Jack Penate Everything Is New Review

Album. Released 2009.  

BBC Review

No other album released this year takes as many risks and succeeds so clearly.

Lou Thomas 2009

On first album, Matinée, Jack Peñate showed glimpses of talent. In particular his soulful voice and melodic understanding distracted from the fact the album was a rather average collection of rockabilly-tinged indie. With the release of Everything Is New it's hard to think of another act that has made such a massive leap forward in scope and quality in the space of one album.

Every one of the nine songs on Everything Is New is a fascinating blend of genres, best broadly described as London soul.

In the steadily-paced, wondrously ethereal opener Pull My Heart Away, listeners are treated to handclaps, an immaculate tropicalia guitar riff and a huge multi-tracked vocal that highlights Peñate's vocal talents.

The album's second single Be The One then throws together Mississippi brass with a Northern Soul beat and more heartbreaking, swooping vocals. ''We asked the church to save our souls'', sings Jack and it sounds like some higher power may have been listening.

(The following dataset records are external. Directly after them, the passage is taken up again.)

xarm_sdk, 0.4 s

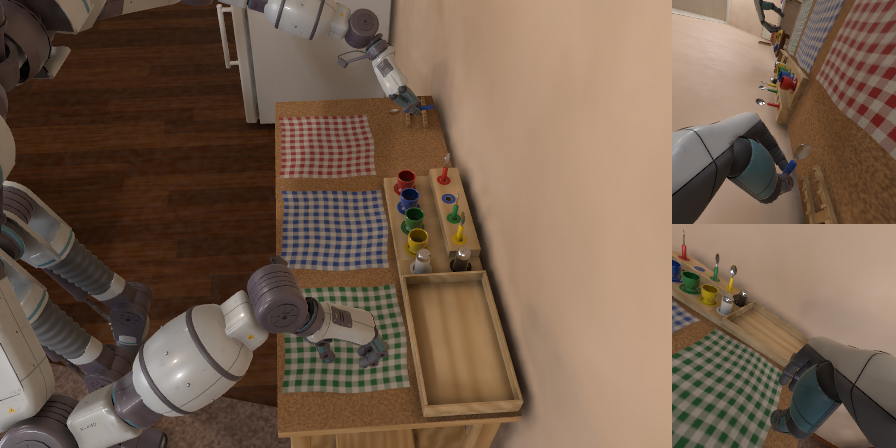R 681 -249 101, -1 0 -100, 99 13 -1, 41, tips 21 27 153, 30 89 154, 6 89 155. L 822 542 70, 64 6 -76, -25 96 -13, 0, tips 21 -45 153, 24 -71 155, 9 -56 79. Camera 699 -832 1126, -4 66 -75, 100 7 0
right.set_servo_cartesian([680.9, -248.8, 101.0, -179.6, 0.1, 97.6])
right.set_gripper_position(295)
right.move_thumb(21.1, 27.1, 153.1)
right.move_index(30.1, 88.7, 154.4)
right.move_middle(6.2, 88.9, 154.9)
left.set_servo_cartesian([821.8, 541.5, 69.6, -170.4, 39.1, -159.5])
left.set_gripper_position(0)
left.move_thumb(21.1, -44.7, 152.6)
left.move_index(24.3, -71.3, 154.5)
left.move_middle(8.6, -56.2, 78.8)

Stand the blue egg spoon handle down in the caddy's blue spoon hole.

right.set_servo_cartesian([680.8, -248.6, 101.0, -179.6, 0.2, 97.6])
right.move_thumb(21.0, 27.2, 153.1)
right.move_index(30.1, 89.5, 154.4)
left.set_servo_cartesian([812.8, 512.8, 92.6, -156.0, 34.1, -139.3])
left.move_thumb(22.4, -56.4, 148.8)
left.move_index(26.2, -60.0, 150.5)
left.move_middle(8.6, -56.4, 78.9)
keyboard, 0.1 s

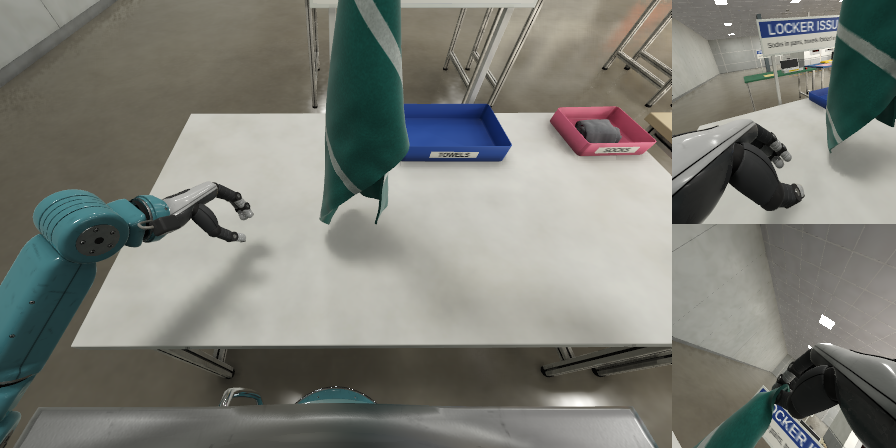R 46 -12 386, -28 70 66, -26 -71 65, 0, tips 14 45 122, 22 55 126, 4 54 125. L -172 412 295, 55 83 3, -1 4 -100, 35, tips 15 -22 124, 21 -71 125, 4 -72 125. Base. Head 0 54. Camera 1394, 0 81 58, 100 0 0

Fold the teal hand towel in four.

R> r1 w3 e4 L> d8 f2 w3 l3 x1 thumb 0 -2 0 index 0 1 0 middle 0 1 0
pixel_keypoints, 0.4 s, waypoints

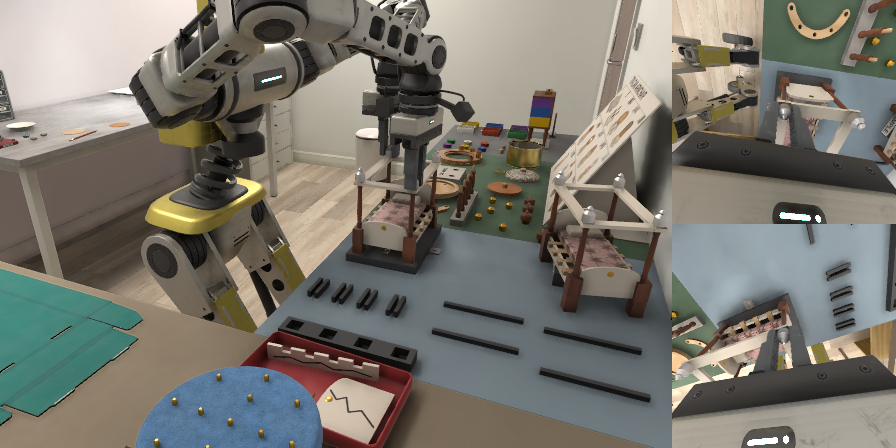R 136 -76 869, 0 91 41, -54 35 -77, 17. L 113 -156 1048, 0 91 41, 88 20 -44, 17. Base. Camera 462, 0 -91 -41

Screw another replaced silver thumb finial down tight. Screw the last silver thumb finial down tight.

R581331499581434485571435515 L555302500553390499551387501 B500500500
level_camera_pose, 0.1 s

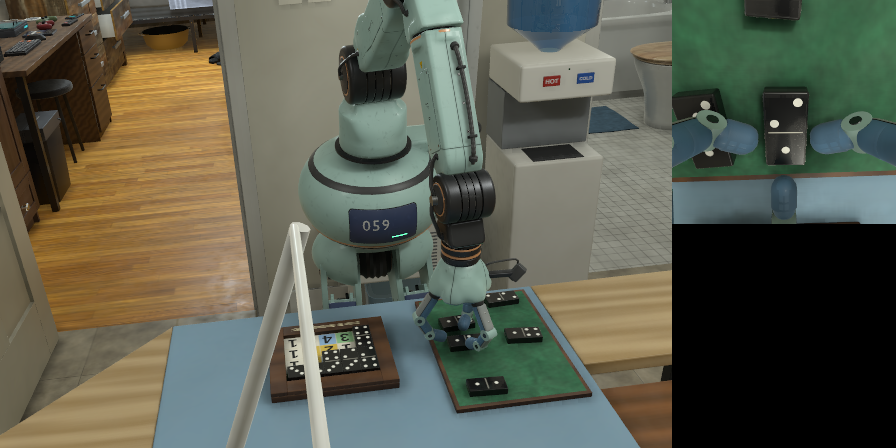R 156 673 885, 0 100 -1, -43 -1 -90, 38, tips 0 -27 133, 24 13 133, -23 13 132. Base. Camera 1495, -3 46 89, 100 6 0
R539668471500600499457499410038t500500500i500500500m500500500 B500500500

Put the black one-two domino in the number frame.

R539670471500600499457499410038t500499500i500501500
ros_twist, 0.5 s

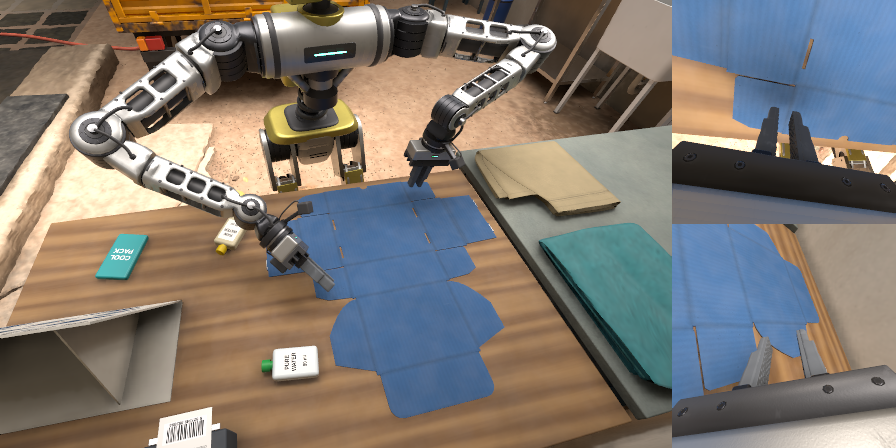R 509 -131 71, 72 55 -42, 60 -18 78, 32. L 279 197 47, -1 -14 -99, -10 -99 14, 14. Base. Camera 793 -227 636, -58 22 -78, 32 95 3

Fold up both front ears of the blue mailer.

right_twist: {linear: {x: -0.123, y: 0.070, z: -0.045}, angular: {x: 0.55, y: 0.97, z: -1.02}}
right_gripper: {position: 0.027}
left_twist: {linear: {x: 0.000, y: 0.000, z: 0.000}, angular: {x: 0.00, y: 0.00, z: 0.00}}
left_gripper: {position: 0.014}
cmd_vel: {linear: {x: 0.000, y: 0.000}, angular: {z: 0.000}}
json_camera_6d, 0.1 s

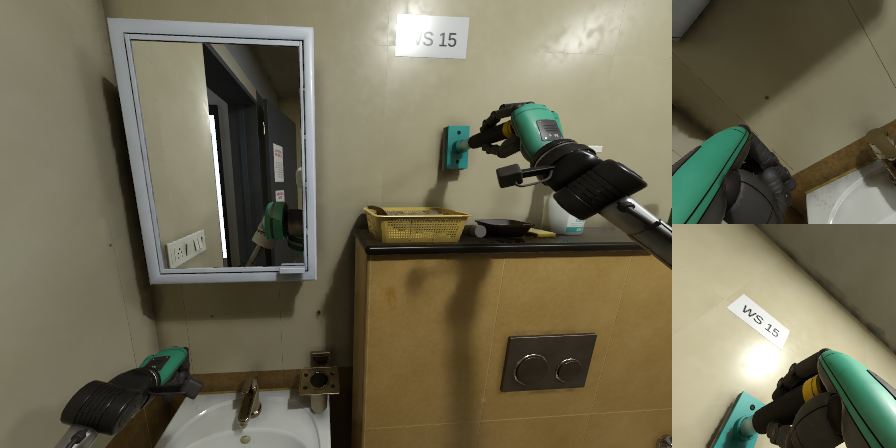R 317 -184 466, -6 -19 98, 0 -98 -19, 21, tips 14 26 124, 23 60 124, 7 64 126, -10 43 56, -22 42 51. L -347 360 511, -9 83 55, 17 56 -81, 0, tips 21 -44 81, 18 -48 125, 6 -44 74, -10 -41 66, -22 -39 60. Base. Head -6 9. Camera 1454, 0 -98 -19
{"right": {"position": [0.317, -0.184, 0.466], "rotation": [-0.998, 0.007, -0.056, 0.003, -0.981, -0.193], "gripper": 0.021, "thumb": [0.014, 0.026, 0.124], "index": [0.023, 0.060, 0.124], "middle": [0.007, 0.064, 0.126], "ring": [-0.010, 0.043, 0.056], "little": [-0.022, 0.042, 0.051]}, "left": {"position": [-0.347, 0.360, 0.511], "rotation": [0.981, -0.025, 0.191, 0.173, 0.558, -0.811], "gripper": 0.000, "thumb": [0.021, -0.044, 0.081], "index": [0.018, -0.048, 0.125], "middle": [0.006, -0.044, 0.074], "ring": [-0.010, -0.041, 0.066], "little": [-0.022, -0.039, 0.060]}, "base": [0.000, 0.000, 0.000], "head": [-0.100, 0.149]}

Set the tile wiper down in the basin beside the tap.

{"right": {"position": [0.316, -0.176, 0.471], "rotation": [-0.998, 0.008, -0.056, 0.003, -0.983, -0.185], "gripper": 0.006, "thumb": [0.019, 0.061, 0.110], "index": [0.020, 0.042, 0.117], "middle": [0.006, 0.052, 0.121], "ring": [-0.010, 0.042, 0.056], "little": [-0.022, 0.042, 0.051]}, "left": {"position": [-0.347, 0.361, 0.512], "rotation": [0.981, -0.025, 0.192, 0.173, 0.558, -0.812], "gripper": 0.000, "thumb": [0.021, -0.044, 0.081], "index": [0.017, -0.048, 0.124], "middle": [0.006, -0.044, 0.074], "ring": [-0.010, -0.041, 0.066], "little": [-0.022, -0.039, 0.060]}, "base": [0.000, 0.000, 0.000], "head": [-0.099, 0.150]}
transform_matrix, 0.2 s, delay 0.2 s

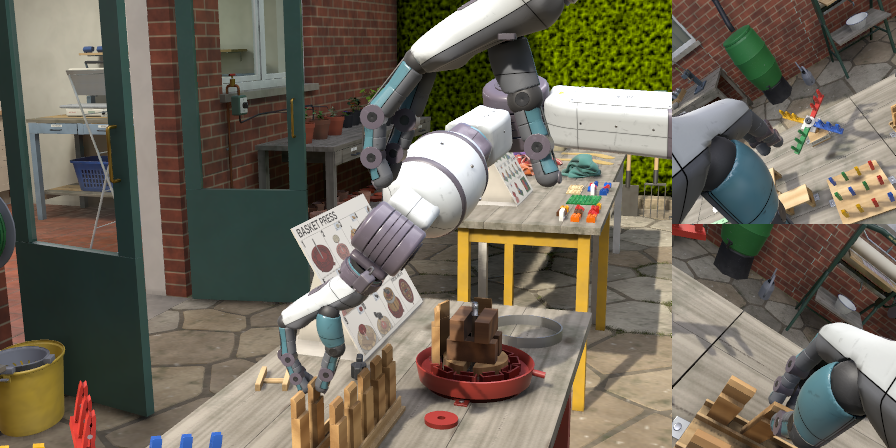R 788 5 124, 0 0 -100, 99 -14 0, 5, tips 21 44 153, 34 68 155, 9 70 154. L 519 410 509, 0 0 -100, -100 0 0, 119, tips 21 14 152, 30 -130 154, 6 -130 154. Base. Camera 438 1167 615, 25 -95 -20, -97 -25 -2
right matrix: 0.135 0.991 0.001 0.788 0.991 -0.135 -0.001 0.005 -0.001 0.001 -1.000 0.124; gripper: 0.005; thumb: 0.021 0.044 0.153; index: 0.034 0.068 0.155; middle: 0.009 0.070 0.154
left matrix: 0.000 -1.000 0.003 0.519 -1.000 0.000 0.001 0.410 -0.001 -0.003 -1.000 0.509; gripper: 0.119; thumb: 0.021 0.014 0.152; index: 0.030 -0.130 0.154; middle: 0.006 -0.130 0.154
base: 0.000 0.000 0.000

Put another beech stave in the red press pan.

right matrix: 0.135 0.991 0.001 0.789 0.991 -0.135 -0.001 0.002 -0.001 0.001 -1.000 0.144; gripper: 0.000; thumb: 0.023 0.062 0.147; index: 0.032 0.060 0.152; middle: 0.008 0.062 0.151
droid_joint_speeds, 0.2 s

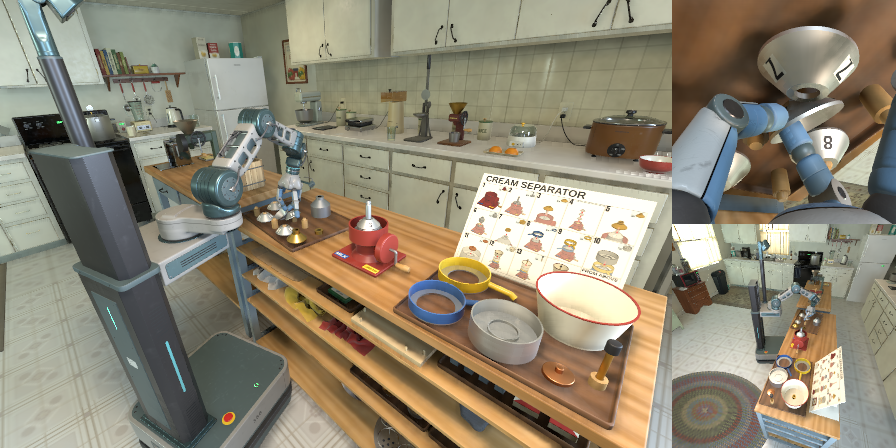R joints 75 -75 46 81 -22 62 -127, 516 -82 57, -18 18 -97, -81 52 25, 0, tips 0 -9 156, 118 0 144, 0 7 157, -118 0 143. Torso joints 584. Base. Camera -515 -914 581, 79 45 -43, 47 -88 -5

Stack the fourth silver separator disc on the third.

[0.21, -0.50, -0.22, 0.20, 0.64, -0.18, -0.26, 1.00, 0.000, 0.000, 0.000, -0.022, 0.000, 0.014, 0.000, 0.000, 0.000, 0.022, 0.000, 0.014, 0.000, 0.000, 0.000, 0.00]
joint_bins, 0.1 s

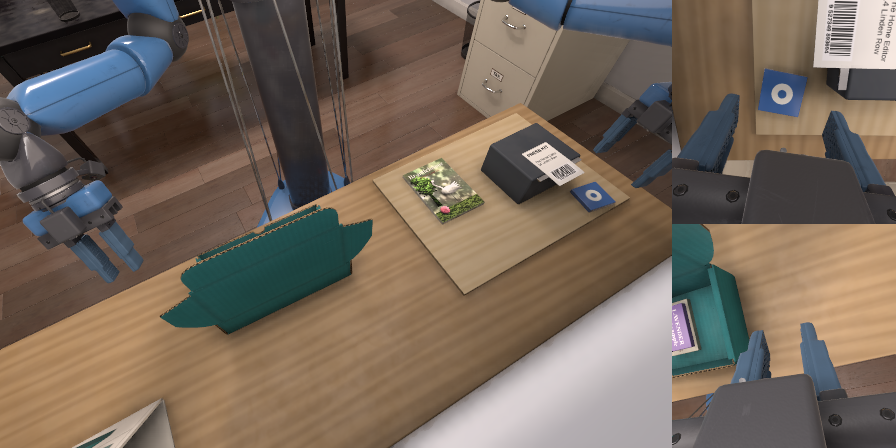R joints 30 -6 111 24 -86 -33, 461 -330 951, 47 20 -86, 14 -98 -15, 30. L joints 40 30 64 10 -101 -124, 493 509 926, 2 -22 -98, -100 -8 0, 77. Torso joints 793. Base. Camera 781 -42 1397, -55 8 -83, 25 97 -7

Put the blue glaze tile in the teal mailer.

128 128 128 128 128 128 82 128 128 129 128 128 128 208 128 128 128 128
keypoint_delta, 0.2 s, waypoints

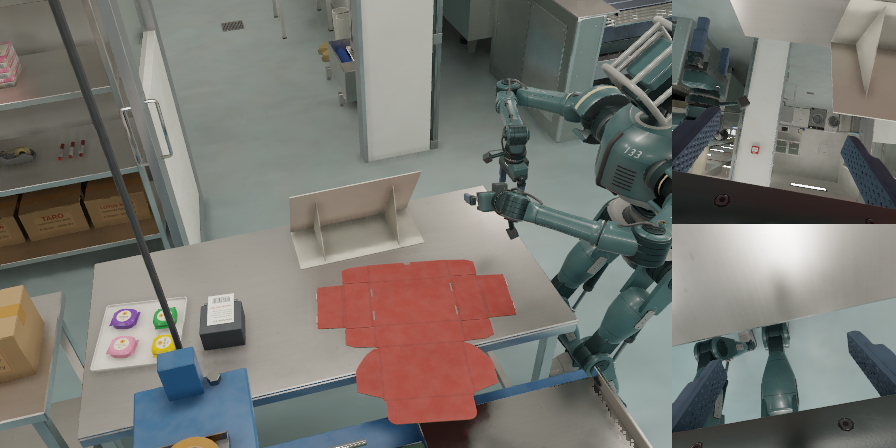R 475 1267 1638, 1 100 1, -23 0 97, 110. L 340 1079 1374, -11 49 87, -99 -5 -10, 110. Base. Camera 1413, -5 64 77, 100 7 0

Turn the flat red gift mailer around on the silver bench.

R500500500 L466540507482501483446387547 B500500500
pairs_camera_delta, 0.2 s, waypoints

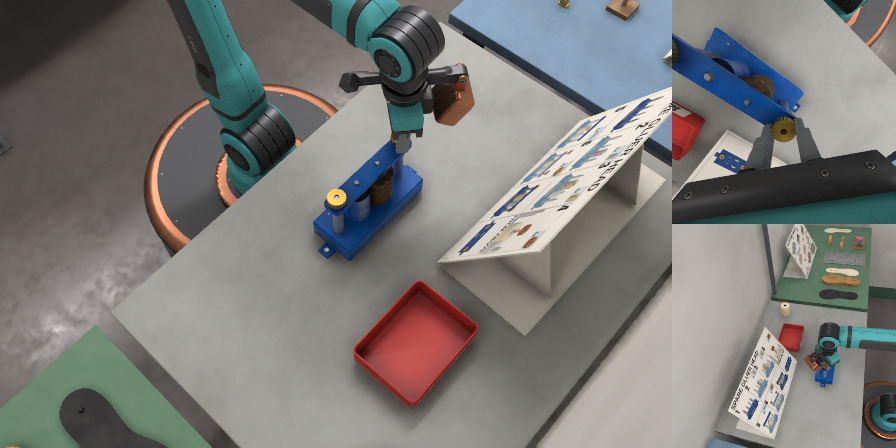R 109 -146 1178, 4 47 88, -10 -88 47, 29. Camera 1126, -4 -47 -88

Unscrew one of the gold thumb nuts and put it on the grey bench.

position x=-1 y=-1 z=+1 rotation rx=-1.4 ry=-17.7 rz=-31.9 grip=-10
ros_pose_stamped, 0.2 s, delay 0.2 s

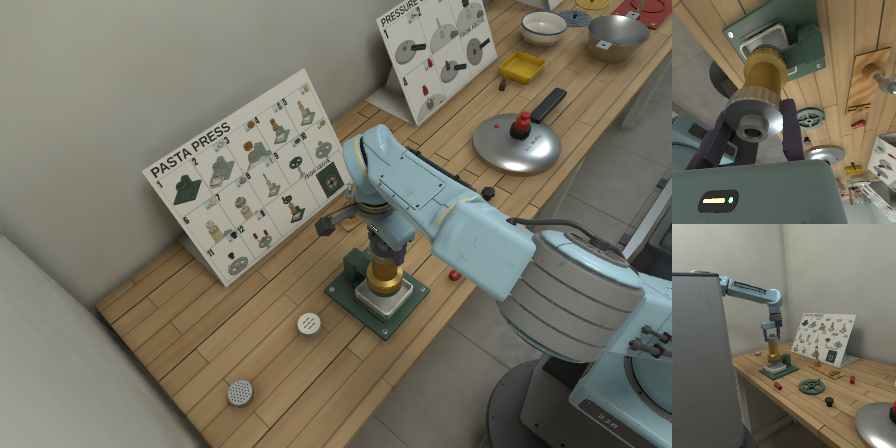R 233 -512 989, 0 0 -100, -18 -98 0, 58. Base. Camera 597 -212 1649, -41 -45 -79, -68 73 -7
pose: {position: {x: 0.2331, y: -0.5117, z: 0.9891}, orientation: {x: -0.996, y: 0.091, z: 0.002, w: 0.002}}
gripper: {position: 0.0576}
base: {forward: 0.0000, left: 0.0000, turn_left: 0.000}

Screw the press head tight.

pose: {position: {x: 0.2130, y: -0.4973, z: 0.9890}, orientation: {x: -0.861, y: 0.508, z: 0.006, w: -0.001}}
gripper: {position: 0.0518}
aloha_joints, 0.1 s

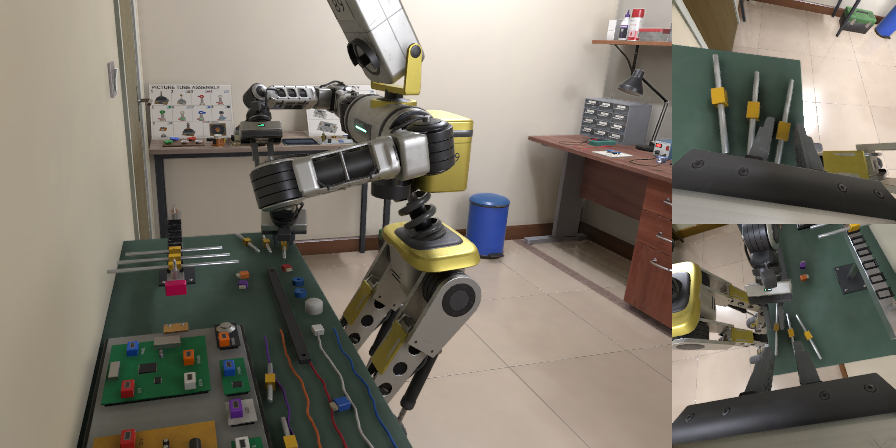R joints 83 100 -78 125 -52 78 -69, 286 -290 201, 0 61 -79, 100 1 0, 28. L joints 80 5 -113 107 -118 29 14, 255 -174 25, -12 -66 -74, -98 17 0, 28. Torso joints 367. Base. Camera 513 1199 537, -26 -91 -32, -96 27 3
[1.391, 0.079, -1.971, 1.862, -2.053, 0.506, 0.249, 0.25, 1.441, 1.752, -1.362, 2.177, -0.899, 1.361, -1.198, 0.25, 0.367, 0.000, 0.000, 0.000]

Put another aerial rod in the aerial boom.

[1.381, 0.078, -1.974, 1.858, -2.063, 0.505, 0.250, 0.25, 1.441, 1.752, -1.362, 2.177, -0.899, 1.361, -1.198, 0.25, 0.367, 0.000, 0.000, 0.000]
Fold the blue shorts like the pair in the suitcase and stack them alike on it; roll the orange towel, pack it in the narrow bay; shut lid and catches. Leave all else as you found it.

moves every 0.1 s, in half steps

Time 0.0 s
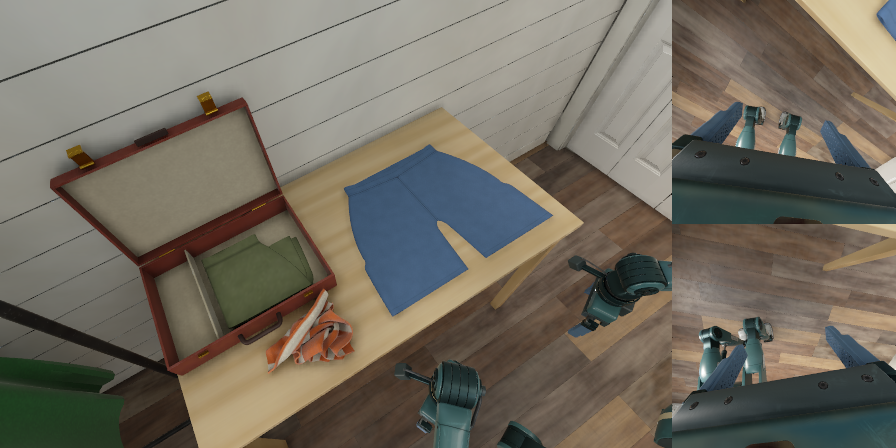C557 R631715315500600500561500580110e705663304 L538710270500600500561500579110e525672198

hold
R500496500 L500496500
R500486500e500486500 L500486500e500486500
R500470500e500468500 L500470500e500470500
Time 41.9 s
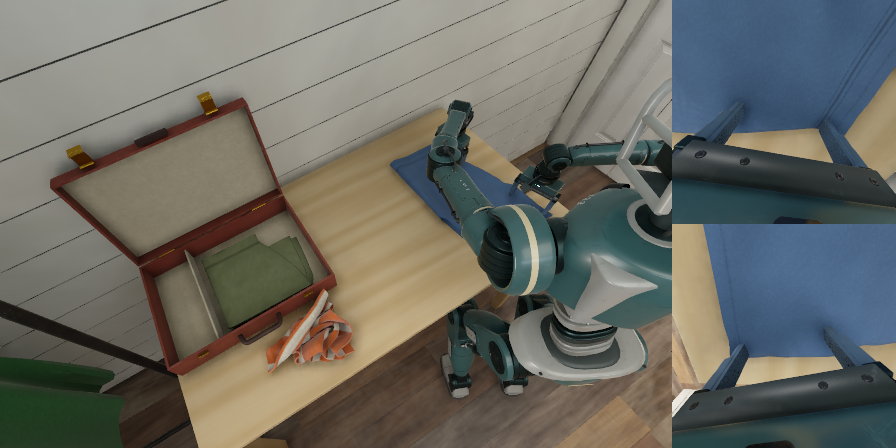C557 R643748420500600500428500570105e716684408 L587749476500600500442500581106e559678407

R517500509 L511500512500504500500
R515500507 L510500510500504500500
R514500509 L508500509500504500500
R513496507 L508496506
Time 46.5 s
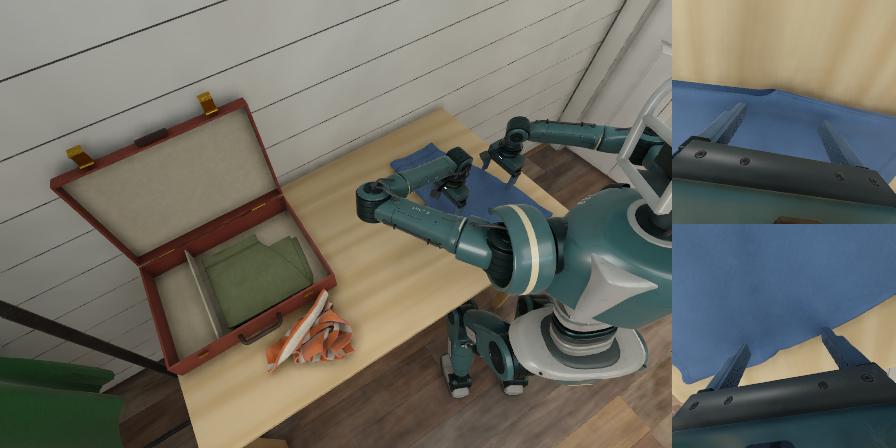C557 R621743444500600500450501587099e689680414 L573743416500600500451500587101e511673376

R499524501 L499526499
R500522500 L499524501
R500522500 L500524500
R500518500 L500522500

Next up the title track throws together utterly hypnotic afrobeat rhythms with carnival chants and copious studio echo. Basement Jaxx are the nearest reference point, but only if the Brixton pair were as relaxed as they are frantic.

Tonight's Today sees Jack return to religion (he's ''ringing churchbells'') and handclaps on what is unquestionably one of the finest singles of 2009. He sings about being in a daze like a man discovering the meaning of life.

So Near is yet another staggeringly soulful tune, this time a blend of niggly mandolin, four-to-the-floor beats and aching but simultaneously uplifting singing.

Every Glance takes thing down in tempo but not in quality and as a listener it's hard not to hang on every word as Jack intones, ''I've been trying my hardest to be a man''.

Peñate and producer Paul Epworth spent a year getting this album perfected in Epworth's Kensal Rise studio. It was clearly time well spent. There are no concessions to synth-pop chart fads and no unnecessary guest stars. Better yet, there is no competition because no other album released this year takes as many risks and succeeds so clearly.